CLAM: Continuous Latent Action Models for Robot Learning from Unlabeled Demonstrations
Anthony Liang, Pavel Czempin, Matthew Hong, Yutai Zhou, Erdem Biyik, Stephen Tu
TL;DR
CLAM tackles the data bottleneck in imitation learning by learning continuous latent actions from unlabeled observations and grounding them to real actions with a joint action decoder. It uses a two-stage approach: first, a Latent Action Model (LAM) pretrains via IDM/FDM to relabel transitions with continuous latent actions, then a latent action policy is trained on relabeled data using imitation learning, with an action decoder grounding $z_t$ to $a_t$ using a small labeled dataset. The key finding is that continuous latent actions plus joint grounding yield 2–3x improvements over strong baselines across DMControl, MetaWorld, CALVIN, and a real WidowX robot, even without action-labeled expert data. This demonstrates scalable policy learning from action-less data, with best results achieved by leveraging large unlabeled datasets and non-expert play data for grounding, enabling practical deployment in real-world robotics.
Abstract
Learning robot policies using imitation learning requires collecting large amounts of costly action-labeled expert demonstrations, which fundamentally limits the scale of training data. A promising approach to address this bottleneck is to harness the abundance of unlabeled observations-e.g., from video demonstrations-to learn latent action labels in an unsupervised way. However, we find that existing methods struggle when applied to complex robot tasks requiring fine-grained motions. We design continuous latent action models (CLAM) which incorporate two key ingredients we find necessary for learning to solve complex continuous control tasks from unlabeled observation data: (a) using continuous latent action labels instead of discrete representations, and (b) jointly training an action decoder to ensure that the latent action space can be easily grounded to real actions with relatively few labeled examples.
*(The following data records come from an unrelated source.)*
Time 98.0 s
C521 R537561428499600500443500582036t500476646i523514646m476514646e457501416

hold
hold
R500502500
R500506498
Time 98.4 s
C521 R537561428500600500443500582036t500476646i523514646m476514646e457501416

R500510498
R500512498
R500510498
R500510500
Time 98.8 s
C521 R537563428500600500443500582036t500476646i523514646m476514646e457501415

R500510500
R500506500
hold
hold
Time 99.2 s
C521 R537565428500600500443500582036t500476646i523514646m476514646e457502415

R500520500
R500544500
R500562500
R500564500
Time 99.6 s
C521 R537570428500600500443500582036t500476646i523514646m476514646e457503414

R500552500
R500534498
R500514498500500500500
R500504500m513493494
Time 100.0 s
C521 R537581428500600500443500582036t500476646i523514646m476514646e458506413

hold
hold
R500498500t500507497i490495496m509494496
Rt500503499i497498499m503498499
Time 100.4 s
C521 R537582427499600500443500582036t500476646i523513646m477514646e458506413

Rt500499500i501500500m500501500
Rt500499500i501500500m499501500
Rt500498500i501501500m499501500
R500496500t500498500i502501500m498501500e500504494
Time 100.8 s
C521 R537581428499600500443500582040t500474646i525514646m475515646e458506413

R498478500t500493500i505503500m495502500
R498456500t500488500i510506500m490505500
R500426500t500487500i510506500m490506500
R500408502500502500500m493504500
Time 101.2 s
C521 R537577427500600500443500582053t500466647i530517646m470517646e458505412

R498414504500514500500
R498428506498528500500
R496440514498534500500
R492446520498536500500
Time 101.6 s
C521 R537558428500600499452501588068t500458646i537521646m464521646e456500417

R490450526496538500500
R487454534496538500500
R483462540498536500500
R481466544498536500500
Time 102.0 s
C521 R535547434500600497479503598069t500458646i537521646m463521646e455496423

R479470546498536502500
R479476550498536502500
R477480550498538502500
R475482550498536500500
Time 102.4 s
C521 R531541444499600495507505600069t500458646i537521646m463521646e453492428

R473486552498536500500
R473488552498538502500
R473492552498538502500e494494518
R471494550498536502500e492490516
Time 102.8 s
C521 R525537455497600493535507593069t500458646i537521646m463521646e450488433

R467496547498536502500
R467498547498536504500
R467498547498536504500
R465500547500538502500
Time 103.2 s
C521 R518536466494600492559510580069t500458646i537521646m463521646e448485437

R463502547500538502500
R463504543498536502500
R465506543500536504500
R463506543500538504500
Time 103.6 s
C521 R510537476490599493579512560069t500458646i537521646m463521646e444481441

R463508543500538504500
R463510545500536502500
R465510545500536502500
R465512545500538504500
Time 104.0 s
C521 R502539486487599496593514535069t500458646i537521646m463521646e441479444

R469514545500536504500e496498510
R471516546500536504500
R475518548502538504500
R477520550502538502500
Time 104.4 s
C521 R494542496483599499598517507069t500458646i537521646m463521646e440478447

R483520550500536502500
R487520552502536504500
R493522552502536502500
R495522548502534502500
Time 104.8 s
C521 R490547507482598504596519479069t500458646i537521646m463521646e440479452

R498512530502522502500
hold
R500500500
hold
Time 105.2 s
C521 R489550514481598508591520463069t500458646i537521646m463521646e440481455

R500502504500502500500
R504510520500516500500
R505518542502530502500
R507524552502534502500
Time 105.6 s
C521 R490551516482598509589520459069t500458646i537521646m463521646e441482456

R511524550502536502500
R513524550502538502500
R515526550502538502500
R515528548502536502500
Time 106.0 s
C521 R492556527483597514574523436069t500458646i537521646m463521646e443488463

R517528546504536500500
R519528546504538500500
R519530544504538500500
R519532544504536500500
Importantly, the labeled examples can be collected from non-optimal play data, enabling CLAM to learn performant policies without access to any action-labeled expert data. We demonstrate on continuous control benchmarks in DMControl (locomotion) and MetaWorld (manipulation), as well as on a real WidowX robot arm that CLAM significantly outperforms prior state-of-the-art methods, remarkably with a 2-3x improvement in task success rate compared to the best baseline. Videos and code can be found at clamrobot.github.io.